Offenbar haben manche Wähler sich in letzter Minute entschieden, ihre Zweitstimme nicht der CDU, sondern der FDP zu geben. Und sehr wahrscheinlich geht das auf das schlechte Bild zurück, das Norbert Röttgen (kräftig beleuchtet von den linken Medien) in der Schlußphase dieses Wahlkampfs abgab.
Ja und? Jetzt ist er nicht mehr Kandidat, sondern nur noch Minister. Er wird dieses Amt so führen wie bisher.
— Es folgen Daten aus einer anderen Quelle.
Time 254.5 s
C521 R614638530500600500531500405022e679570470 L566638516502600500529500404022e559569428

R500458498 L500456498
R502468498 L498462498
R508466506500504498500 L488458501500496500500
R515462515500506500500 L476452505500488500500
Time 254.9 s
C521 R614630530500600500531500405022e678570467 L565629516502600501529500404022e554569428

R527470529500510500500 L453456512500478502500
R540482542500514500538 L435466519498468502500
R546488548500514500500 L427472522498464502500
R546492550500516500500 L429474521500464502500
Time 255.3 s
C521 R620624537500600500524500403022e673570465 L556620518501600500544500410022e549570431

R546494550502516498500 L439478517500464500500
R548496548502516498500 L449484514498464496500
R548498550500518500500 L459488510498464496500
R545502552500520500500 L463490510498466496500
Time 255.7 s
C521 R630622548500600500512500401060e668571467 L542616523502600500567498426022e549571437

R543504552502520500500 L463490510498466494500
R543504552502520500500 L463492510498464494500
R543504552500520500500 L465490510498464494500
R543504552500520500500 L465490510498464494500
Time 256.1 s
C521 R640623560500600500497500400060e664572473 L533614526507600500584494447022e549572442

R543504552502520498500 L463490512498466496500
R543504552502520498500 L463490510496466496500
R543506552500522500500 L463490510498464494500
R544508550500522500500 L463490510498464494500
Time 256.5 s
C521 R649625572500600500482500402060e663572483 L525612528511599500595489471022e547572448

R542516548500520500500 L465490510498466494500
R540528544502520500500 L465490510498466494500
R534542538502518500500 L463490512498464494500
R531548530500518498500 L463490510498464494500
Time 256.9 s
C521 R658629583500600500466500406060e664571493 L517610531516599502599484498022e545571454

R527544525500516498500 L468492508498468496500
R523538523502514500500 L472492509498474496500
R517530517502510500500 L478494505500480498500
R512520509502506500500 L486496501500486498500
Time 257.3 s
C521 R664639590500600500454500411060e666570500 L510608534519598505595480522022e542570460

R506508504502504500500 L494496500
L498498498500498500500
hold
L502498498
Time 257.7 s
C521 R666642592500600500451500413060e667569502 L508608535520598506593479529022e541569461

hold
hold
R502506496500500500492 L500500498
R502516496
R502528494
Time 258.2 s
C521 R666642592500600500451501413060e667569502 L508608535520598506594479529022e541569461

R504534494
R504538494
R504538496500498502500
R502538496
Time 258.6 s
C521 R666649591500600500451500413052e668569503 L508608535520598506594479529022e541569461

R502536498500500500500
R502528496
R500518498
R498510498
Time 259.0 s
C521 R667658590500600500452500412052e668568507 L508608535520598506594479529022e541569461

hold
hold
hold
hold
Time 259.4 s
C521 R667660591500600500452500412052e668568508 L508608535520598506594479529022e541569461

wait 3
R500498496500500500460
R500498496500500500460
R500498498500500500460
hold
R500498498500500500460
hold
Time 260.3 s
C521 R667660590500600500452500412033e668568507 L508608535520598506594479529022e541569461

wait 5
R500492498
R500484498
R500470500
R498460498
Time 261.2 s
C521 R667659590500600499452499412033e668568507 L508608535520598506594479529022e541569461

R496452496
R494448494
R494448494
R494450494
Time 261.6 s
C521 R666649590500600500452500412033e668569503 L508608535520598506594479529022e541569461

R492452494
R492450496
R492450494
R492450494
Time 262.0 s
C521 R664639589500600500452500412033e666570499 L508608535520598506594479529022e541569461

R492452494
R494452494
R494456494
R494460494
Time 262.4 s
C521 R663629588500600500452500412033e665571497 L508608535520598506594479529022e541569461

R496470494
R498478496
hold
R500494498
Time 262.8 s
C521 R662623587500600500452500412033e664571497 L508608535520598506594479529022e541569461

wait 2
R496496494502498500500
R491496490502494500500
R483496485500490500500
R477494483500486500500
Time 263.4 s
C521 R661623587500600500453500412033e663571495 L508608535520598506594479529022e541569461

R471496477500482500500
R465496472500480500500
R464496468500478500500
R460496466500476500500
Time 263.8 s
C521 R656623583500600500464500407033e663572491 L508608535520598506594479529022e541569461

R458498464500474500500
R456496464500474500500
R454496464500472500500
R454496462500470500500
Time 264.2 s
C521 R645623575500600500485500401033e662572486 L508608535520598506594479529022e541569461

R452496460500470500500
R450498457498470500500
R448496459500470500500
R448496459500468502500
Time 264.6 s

Die Kompetenzen seines Ministeriums, dessen Position in Verhandlungen mit Ländern haben sich gestern so wenig verändert wie die Probleme, auf die Deutschland dank der "Energiewende" zusteuert (siehe zum Beispiel die Folgen 26 und 29 der Serie Deutschland im Öko-Würgegriff).
Röttgen wird jetzt sogar ein besserer Minister sein als bisher. "Minister" heißt bekanntlich "Diener". Der durch seinen verpatzten Wahlsieg geduckte Norbert Röttgen wird jetzt brav dienen und seine Pflicht tun. Für Karriereplanung braucht er künftig keine Zeit mehr zu opfern.